A report from the Department of the Environment says that almost €540m has been spent on capital projects without funding being available, and warns of the "deteriorating financial position" of a number of councils across the country.
Some 20 of the 34 local authorities are technically insolvent, and are relying on overdrafts and bank borrowings to meet day-to-day expenses.
In some cases, all discretionary spending has been "effectively eliminated", with Sligo County Council warning that it is retaining services "at levels to ensure compliance with statutory obligations".
The Local Government Audit Service Activity Report examines spending in 2012, the last year for which figures are available, and warns that the merging of city and county councils, abolition of town and borough councils and the transfer of water services to Irish Water will present "major challenges" for the sector.
"Management should have in place additional reporting/ oversight arrangements on the activities of the merging authorities as and from January to May 2014," it says.

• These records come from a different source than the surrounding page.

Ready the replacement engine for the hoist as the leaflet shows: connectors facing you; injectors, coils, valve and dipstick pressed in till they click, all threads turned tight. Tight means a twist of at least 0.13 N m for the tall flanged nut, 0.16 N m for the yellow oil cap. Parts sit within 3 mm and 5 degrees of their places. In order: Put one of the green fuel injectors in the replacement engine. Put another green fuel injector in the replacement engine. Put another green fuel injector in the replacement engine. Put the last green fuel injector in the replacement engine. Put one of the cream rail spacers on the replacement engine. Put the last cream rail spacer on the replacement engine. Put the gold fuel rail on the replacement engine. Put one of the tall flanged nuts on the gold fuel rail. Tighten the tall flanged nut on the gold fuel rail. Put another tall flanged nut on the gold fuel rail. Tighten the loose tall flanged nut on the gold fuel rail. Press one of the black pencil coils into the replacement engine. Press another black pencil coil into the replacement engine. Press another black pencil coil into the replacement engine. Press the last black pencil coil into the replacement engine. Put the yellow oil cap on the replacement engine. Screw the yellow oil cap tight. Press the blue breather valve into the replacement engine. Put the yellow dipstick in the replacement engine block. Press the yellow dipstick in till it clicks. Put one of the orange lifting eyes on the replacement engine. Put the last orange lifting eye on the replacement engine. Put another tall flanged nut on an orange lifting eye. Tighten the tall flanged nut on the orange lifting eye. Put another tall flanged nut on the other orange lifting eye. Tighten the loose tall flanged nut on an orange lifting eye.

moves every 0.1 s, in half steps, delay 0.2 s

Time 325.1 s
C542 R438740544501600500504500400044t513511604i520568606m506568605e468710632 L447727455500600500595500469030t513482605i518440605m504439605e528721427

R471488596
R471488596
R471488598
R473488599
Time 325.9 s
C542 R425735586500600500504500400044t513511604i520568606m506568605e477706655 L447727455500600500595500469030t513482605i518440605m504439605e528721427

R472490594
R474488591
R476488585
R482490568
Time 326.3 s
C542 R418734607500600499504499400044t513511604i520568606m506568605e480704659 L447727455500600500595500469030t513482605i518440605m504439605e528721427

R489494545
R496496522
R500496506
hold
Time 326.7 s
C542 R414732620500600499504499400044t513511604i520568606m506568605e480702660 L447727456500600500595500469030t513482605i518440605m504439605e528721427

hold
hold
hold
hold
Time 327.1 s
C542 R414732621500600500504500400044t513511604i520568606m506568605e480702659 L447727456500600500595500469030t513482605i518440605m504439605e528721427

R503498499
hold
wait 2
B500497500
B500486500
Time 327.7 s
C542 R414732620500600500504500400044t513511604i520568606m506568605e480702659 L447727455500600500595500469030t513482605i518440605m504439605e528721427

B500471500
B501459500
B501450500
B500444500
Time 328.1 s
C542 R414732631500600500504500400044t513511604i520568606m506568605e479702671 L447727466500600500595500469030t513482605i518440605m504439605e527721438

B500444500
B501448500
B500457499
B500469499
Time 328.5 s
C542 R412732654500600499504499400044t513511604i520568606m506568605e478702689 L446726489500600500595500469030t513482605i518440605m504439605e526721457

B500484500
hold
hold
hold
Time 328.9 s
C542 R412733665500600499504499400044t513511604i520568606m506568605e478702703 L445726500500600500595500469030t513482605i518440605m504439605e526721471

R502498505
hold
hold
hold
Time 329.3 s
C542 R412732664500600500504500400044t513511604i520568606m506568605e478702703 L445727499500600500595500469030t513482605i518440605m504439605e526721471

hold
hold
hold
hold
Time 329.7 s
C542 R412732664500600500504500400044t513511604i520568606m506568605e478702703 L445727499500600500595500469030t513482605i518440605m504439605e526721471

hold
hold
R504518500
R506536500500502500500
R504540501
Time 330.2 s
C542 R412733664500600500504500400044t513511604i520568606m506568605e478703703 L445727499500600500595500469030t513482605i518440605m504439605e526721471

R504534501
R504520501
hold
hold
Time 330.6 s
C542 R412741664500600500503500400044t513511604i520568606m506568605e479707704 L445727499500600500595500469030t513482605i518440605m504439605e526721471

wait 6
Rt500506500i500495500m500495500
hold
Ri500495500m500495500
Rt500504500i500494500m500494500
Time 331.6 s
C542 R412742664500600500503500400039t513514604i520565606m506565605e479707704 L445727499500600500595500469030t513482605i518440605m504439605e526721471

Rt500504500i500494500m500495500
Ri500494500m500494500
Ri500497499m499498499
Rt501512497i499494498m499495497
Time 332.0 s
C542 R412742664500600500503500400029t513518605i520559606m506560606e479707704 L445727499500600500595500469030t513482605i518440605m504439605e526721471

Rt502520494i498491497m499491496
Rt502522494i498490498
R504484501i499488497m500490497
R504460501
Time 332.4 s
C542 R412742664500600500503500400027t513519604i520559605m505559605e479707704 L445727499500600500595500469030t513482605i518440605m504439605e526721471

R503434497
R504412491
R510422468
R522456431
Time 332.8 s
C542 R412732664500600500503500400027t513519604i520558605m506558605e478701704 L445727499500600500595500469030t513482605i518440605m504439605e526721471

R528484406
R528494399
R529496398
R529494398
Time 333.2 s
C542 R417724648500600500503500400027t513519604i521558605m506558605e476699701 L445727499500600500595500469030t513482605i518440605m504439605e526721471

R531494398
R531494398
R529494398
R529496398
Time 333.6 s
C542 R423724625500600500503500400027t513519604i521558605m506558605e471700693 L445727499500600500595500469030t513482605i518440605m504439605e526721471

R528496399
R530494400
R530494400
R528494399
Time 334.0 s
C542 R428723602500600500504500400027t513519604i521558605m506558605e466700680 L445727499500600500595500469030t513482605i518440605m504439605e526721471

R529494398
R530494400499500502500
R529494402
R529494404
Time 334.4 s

"The finance functions in local authorities must be adequately supported to deliver the significant demands in this area."
The report also notes a sharp decline in spending among councils since the height of the boom, particularly on capital projects. Spending in this area has plummeted from €6.134bn in 2008, to €1.791bn in 2012.
Purchase of land and other assets has dropped from just over €1bn in 2008 to just €163m last year, and development contributions are down to €45m from €460m in six years ago.
Key concerns raised include the level of unpaid charges, including rates and rents, across the 34 local authorities, poor financial management and a failure to go to the market to seek the best price for services.
Councils also owe some €2.3bn, some of which is only being repaid on an interest-only basis. In addition, people who secured mortgages through the local authorities owe €1.3bn, but arrears in this area are mounting.
Some council staff also enjoy "acting up allowances" for carrying out particular roles, without approval from the Department of the Environment, and assets are not being properly recorded.
There are also concerns about a lack of internal audit functions in some councils to oversee day-to-day spending. There is a "lack of oversight" in how scarce public funds are being spent in some cases, while Mayo County Council was criticised for "effectively disbanding" its internal audit unit in June 2011.
The report says a "major revaluation" of assets including land, buildings and houses will need to be undertaken "when market conditions allow".
On the issue of unfunded balances for capital projects, council managers have indicated they will be funded from future development levies, sales of assets and grants from the department.
Among the reasons given for the deterioration in local authorities' finances are the general economic collapse, reductions in funding from the Government, the cost of servicing loans and payment of retirement gratuities to departing staff.
The report says some €289m was spent in 2012 on pensions and gratuities.
The Department of the Environment said the overall spend in councils had reduced "considerably since 2008 as the amount available from central government has been pared back".
Staff numbers had dropped by 26pc from 37,243 in June 2008 to 27,456 in December 2013, with deep cuts in payroll including overtime and allowances. Savings of €839m were made in the same period due to efficiencies and changes to work practices.
A spokesman said the merger of councils in Tipperary, Limerick and Waterford, coupled with the dissolution of town and borough councils, would save up to €45m a year.